Melansir dari laman Pulse.ng, Jumat (2/10/2020), ketika seorang anak lahir, orang yang mengunjungi keluarga harus meludahi bayi tersebut. Keyakinannya adalah jika mereka memuji seorang bayi, maka akan dikutuk dan mungkin tidak bertahan lama. Untuk itu, mereka justru akan mengatakan hal hal buruk tentang anak tersebut sambil meludahinya.
Artinya jika seorang anak lahir, semua pengunjung dari suku Maasai harus meludahi bayi yang baru lahir tersebut. Hal itu juga berlaku bagi orang tua anak, termasuk keluarga dan kerabat. Meludahi anak yang baru lahir merupakan cara mereka untuk memberkati bayi dengan keberuntungan dan umur panjang.
Penduduk suku Maasai di Kenya dan Tanzania menganggap meludah sebagai tanda penghormatan dan berkah. Bahkan, mereka telah memasukkannya ke dalam budaya menyapa mereka. Mereka juga meludah ke telapak tangan sebelum berjabat tangan.
Tak hanya itu, para ayah di suku tersebut memberkati anak perempuan mereka pada hari pernikahan dengan meludahi dahi pengantin wanita. Gadis suku Maasai dari Kenya biasanya diberikan atau dinikahkan dengan seorang pria yang jauh lebih tua dari pengantin wanita. Pada upacara pernikahan, ayah atau saudara laki laki pengantin wanita akan meludah di kepala sebagai berkah.
Baru kemudian anak wanita boleh meninggalkan rumah dengan suaminya. Budaya unik sebelum pernikahan juga bisa dijumpai di Suku Mursi. Suku Mursi adalah sebuah suku yangtinggaldi kawasan perbatasan Sudan Selatan.

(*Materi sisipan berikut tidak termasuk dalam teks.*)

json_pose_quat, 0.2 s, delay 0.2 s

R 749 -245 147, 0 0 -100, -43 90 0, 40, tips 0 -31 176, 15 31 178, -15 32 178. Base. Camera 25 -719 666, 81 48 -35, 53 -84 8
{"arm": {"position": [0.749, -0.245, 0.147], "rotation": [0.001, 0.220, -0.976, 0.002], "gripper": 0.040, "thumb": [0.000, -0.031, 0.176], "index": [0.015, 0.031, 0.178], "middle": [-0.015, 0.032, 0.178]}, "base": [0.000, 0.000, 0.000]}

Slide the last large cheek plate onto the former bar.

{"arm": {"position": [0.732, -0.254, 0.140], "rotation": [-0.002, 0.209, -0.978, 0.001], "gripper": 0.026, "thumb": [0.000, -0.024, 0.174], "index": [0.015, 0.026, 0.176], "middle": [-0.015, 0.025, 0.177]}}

Ketika seorang gadis dari Suku Mursi beranjak dewasa, dia akan memulai proses peregangan bibir. Gigi bagian bawah gadis tersebut akan dibcabut dan diberi lempengan dari tanah liat yang ukurannya bertambah setiap tahun. Lempengan itu dimasukkan ke dalam bibir sehingga membuatnya meregang.

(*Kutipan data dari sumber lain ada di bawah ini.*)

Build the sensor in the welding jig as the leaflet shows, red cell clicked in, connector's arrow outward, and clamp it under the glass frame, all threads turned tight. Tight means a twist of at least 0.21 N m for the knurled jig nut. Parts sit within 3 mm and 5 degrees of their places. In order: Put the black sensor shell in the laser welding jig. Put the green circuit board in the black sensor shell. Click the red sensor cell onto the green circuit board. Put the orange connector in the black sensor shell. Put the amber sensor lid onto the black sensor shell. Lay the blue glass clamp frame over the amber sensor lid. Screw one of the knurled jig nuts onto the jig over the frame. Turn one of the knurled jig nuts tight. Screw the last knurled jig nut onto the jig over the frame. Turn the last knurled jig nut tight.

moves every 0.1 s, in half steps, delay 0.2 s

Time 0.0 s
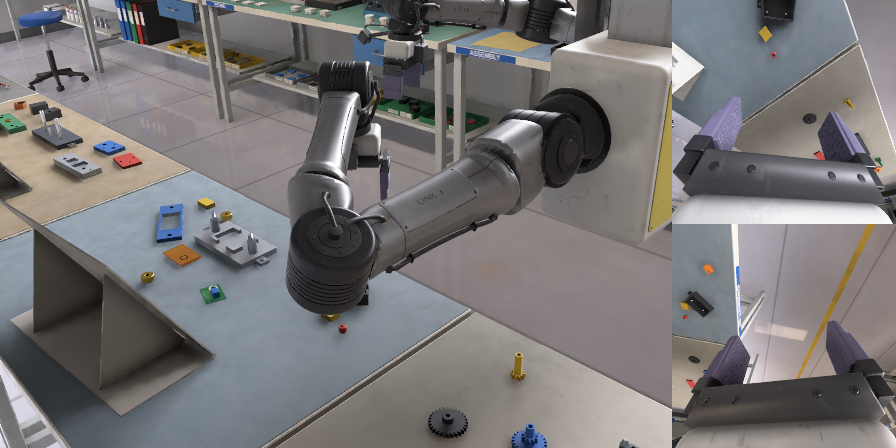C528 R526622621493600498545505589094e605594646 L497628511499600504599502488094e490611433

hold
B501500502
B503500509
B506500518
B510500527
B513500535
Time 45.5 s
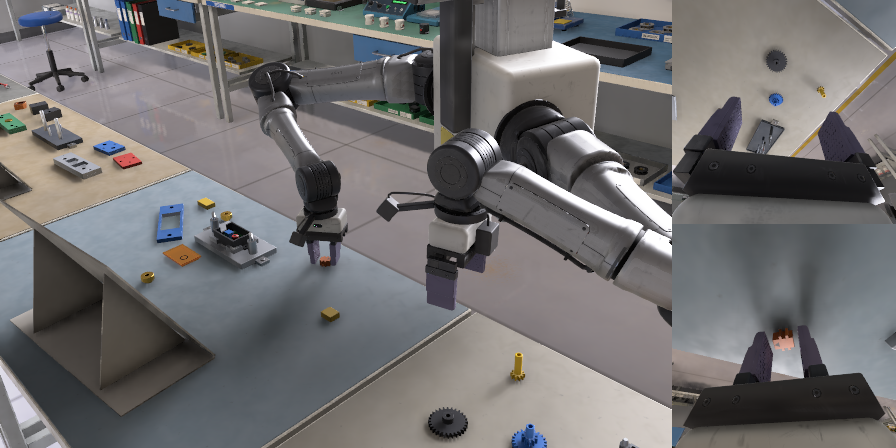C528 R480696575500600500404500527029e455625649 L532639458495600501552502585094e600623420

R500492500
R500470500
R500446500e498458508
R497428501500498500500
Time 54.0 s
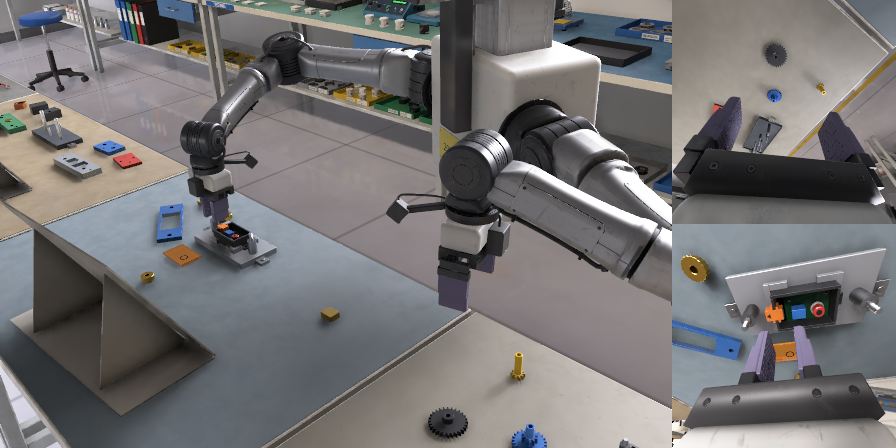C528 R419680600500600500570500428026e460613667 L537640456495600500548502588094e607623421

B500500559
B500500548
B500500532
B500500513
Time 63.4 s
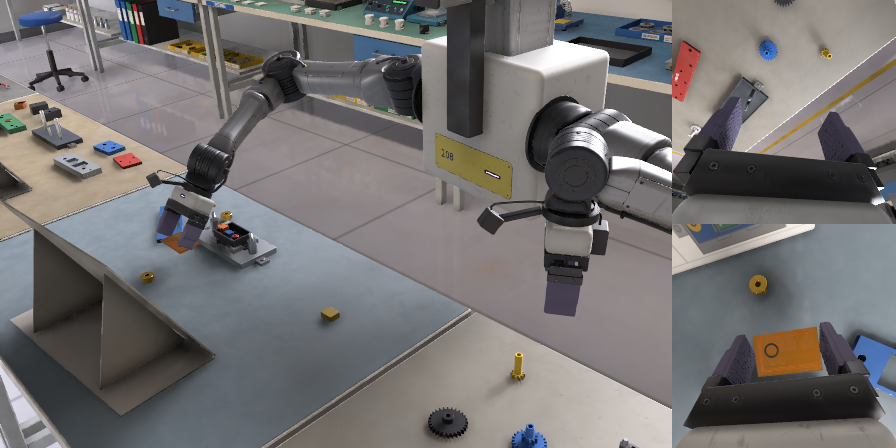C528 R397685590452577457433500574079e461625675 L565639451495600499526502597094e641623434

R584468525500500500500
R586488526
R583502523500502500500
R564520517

Dikatakan bahwa semakin besar lempengan, maka semakin tinggi nilai wanita tersebut sebelum dia menikah. Wanita di Suku Mursi hanya memakai lempengan dalam waktu singkat karena sangat berat dan tidak nyaman. Konon, lempengan dari tanah liat tersebut awalnya digunakan untuk mencegah penangkapan oleh pedagang budak.

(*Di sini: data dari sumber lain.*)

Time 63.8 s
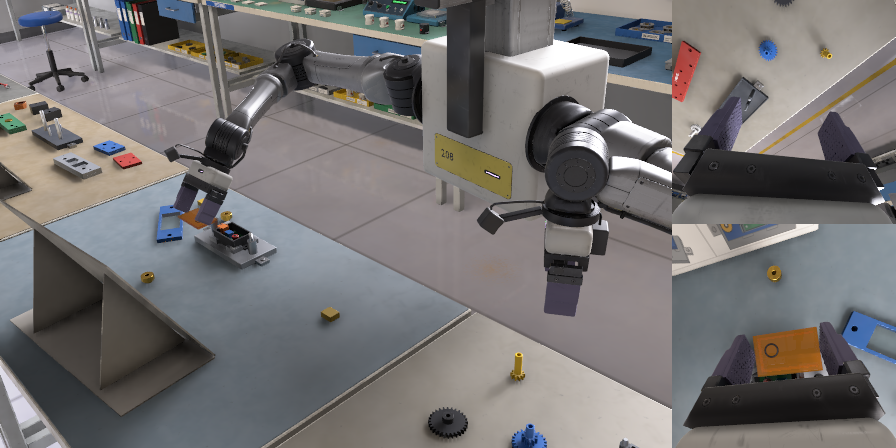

Praktik tersebut pertama kali dilakukan untuk membuat mereka terlihat jelek ketika pedagang Arab terus menerus menggerebek desa mereka untuk mencari budak. Namun, penjelasan itu ditolak karena penelitian mengungkapkan bahwa lempengan tersebut merupakan simbol status sosial di kalangan masyarakat Suku Mursi.